Chapter 14. Real-time Programming

Much of the interaction between a computer system and the real world happens in real-time and so this is an important topic for developers of embedded systems. I have touched on real-time programming in several places so far: in Chapter 10, Learning About Processes and Threads, I looked at scheduling policies and priority inversion, and in Chapter 11, Managing Memory, I described the problems with page faults and the need for memory locking. Now, it is time to bring these topics together and look at real-time programming in some depth.

In this chapter, I will begin with a discussion about the characteristics of real-time systems and then consider the implications for system design, both at the application and kernel levels. I will describe the real-time kernel patch, PREEMPT_RT, and show how to get it and apply it to a mainline kernel. The last sections will describe how to characterize system latencies using two tools: cyclictest and Ftrace.

There are other ways to achieve real-time behavior on an embedded Linux device, for instance, using a dedicated micro-controller or a separate real-time kernel alongside the Linux kernel in the way that Xenomai and RTAI do. I am not going to discuss these here because the focus of this book is on using Linux as the core for embedded systems.

What is real-time?

The nature of real-time programming is one of the subjects that software engineers love to discuss at length, often giving a range of contradictory definitions. I will begin by setting out what I think is important about real-time.

A task is a real-time task if it has to complete before a certain point in time, known as the deadline. The distinction between real-time and non real-time tasks is shown by considering what happens when you play an audio stream on your computer while compiling the Linux kernel.

The first is a real-time task because there is a constant stream of data arriving at the audio driver and blocks of audio samples have to be written to the audio interface at the playback rate. Meanwhile, the compilation is not real-time because there is no deadline. You simply want it to complete as soon as possible; whether it takes 10 seconds or 10 minutes does not affect the quality of the kernel.
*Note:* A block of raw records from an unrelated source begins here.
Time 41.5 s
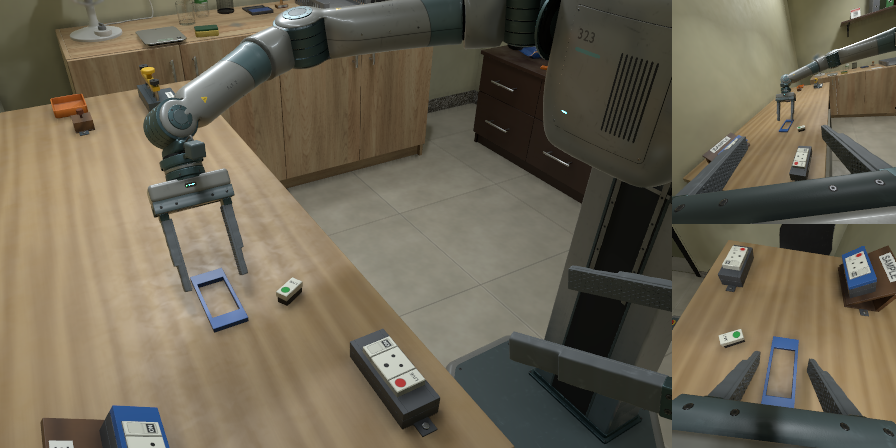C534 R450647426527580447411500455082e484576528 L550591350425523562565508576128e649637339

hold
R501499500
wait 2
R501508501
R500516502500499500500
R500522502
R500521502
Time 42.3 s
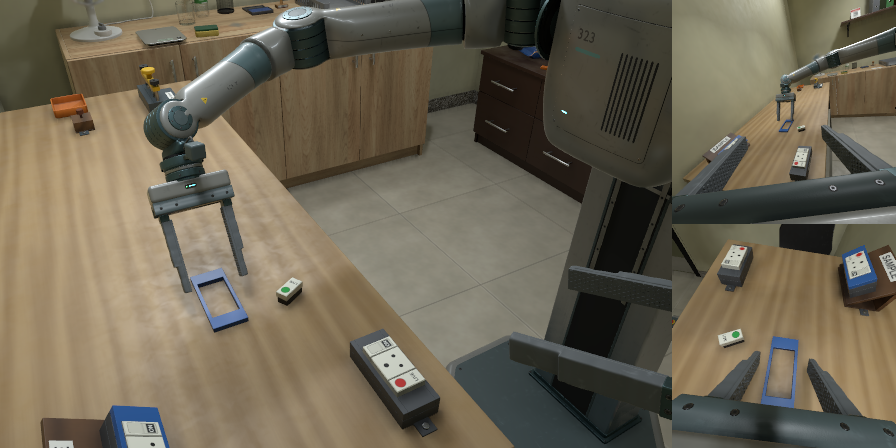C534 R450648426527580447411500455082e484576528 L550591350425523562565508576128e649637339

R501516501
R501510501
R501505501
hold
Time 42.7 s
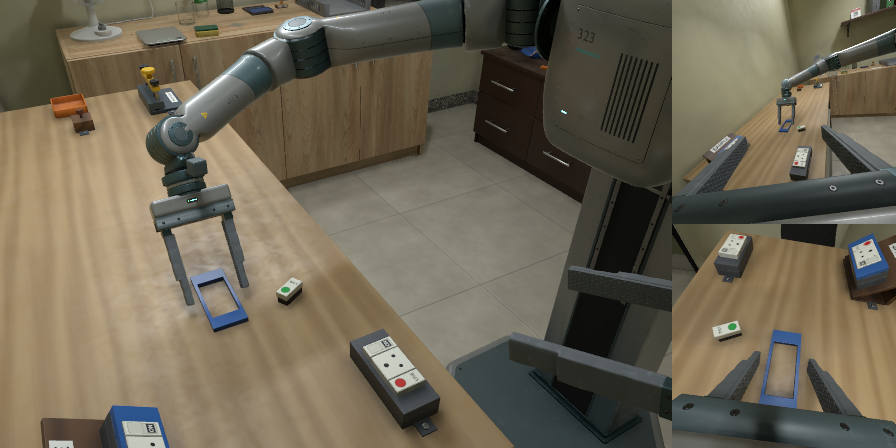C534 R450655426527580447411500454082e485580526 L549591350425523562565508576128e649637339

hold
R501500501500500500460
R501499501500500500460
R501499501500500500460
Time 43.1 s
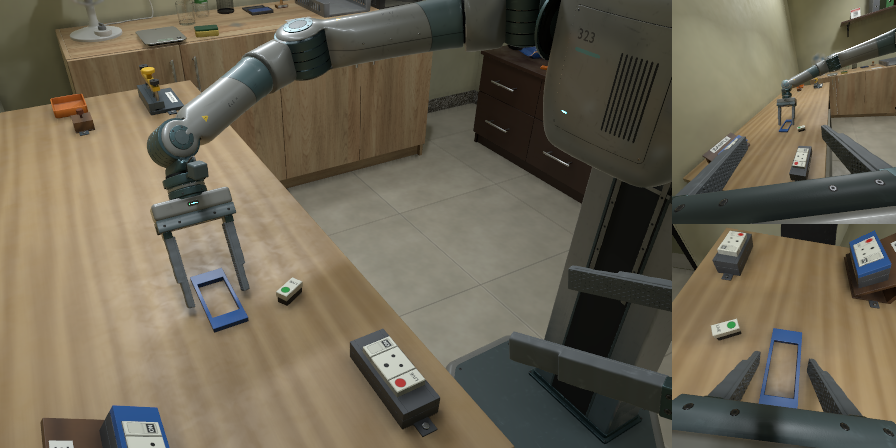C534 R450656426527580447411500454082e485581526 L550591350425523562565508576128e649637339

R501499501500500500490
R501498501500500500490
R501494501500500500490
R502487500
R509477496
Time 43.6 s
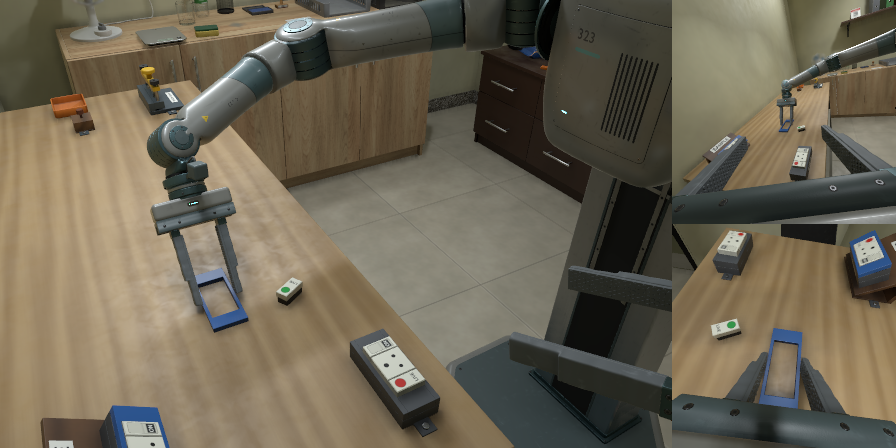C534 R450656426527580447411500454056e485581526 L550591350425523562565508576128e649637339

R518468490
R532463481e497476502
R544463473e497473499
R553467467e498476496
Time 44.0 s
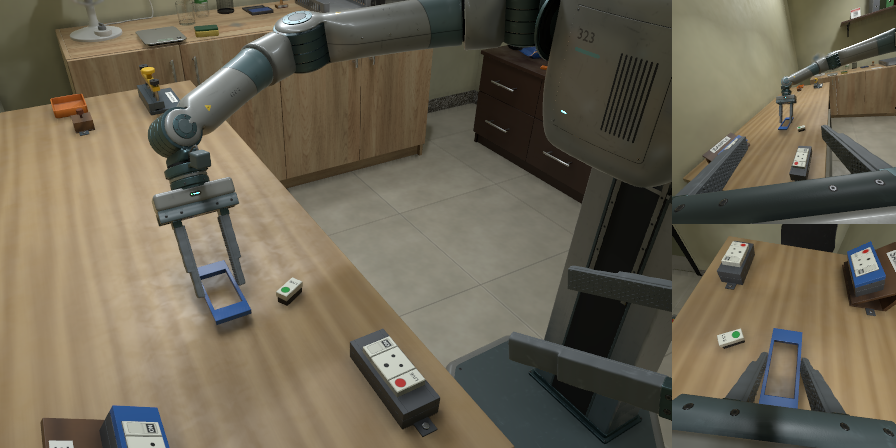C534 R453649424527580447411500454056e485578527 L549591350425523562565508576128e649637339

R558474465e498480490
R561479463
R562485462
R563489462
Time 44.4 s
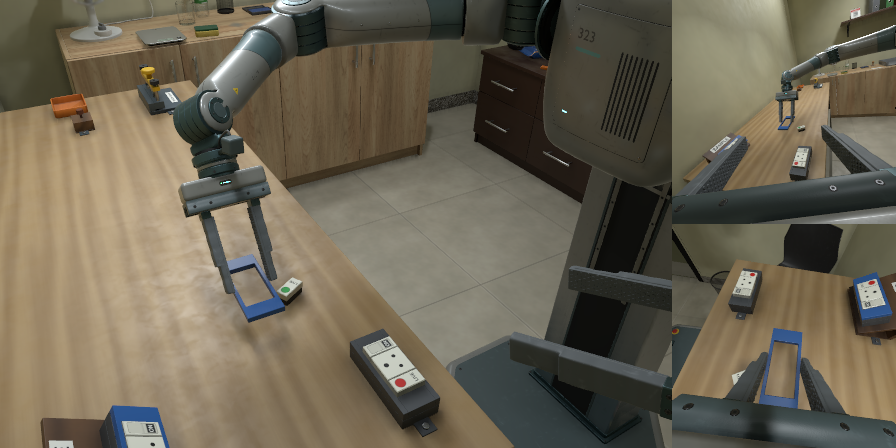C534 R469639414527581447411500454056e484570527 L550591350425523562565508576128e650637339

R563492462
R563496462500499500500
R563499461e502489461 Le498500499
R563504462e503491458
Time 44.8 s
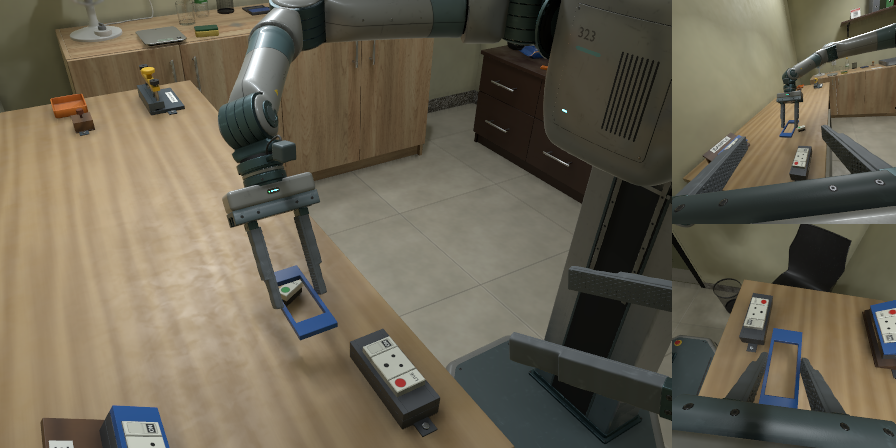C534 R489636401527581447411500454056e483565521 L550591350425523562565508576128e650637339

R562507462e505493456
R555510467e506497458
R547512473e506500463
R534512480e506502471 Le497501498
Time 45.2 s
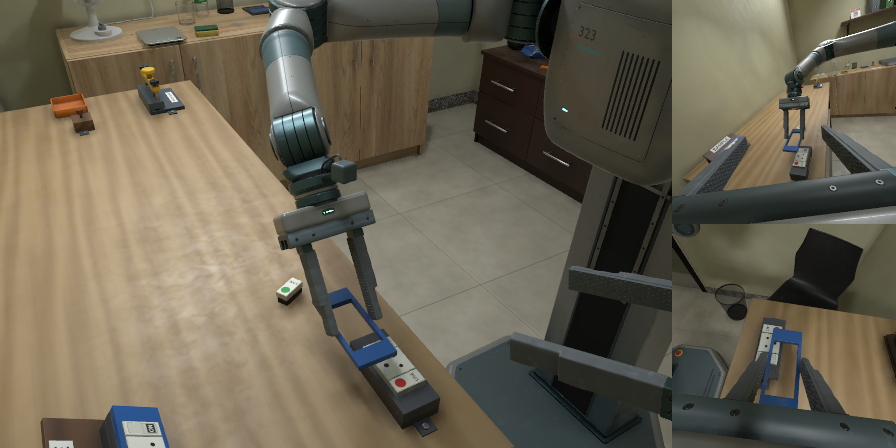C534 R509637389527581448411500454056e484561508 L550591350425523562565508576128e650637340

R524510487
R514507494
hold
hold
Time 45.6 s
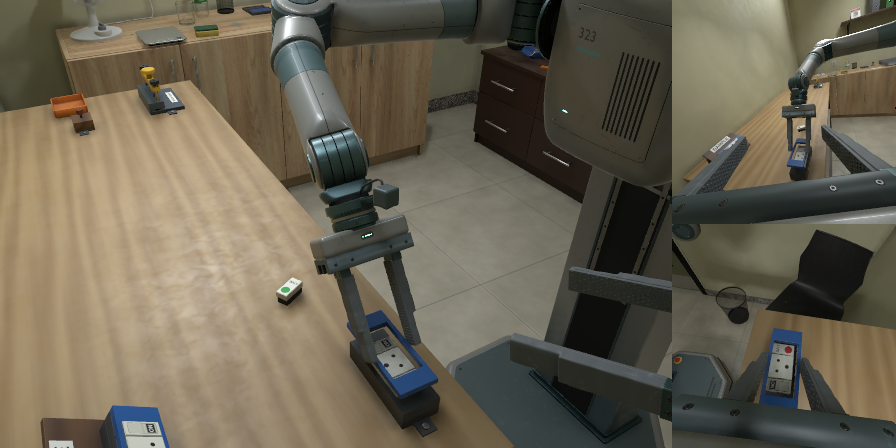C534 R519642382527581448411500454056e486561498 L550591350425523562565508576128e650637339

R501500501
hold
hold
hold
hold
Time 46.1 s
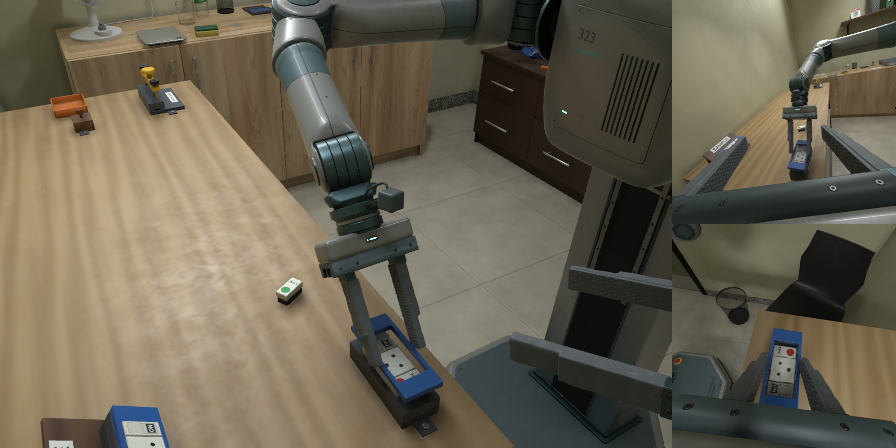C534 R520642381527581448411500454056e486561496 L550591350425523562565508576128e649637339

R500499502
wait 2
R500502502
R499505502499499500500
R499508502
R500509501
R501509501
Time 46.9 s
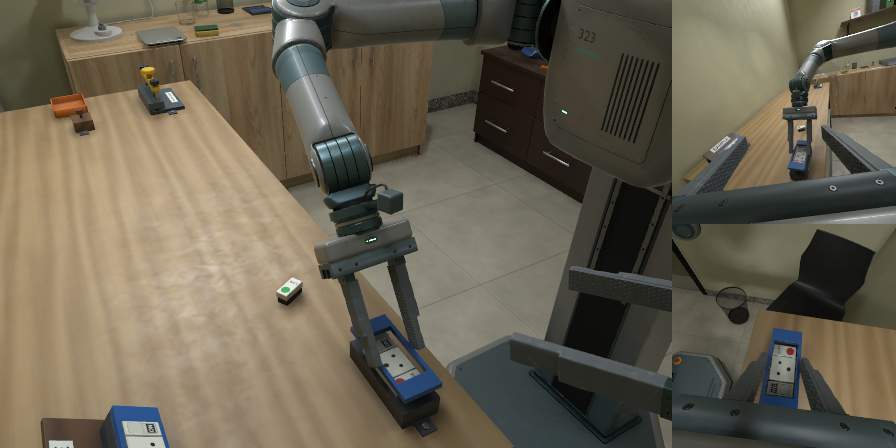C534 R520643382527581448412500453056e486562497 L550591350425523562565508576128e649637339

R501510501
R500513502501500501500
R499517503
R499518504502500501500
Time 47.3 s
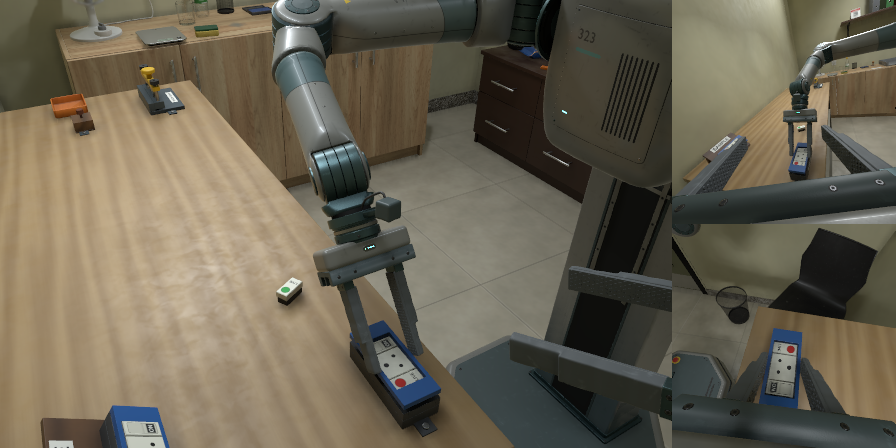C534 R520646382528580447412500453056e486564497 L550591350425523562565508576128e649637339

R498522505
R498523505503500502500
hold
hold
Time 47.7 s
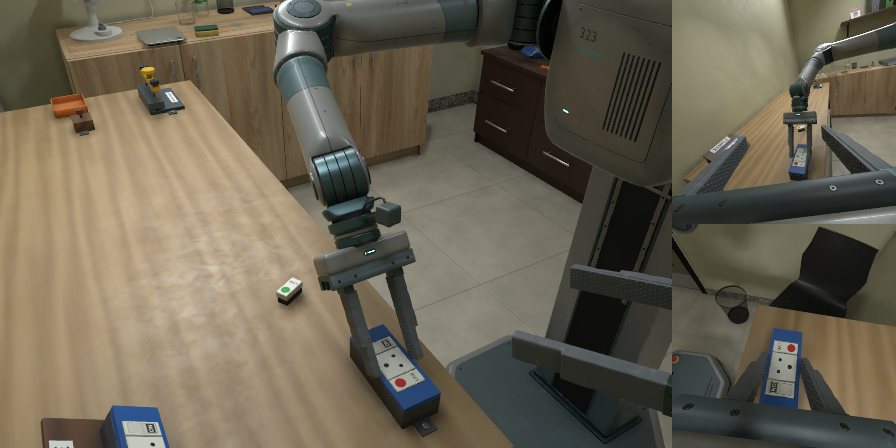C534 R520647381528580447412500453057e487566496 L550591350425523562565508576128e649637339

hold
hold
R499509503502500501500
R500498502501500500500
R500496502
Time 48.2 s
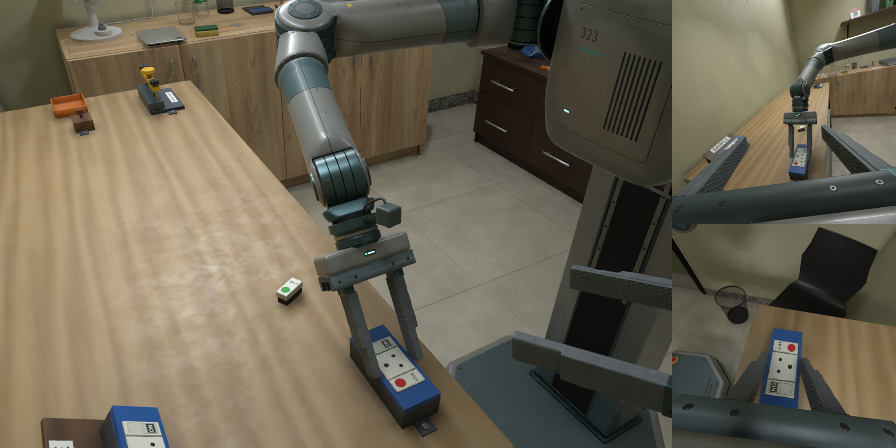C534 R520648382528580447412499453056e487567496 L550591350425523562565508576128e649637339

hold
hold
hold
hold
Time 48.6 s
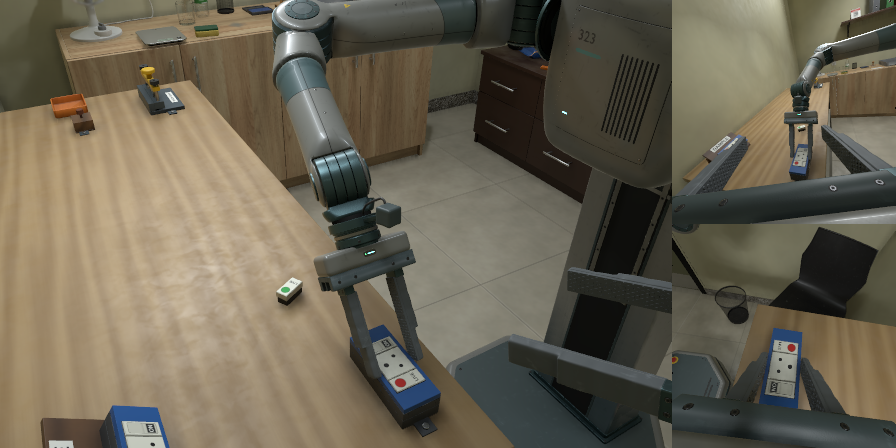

The other important thing to consider is the consequence of missing the deadline, which can range from mild annoyance through to system failure and death. Here are some examples:

Playing an audio stream: There is a deadline in the order of tens of milliseconds. If the audio buffer under-runs you will hear a click, which is annoying, but you will get over it.
Moving and clicking a mouse: The deadline is also in the order of tens of milliseconds. If it is missed, the mouse moves erratically and button clicks will be lost. If the problem persists, the system will become unusable.
Printing a piece of paper: The deadlines for the paper feed are in the millisecond range, which, if missed, may cause the printer to jam and somebody will have to go and fix it. Occasional jams are acceptable but nobody is going to buy a printer that keeps on jamming.
Printing sell-by dates on bottles on a production line: If one bottle is not printed the whole production line has to be halted, the bottle removed and the line restarted, which is expensive.
Baking a cake: There is a deadline of 30 minutes or so. If you miss it by a few minutes, the cake might be ruined. If you miss it by a large amount, the house will burn down.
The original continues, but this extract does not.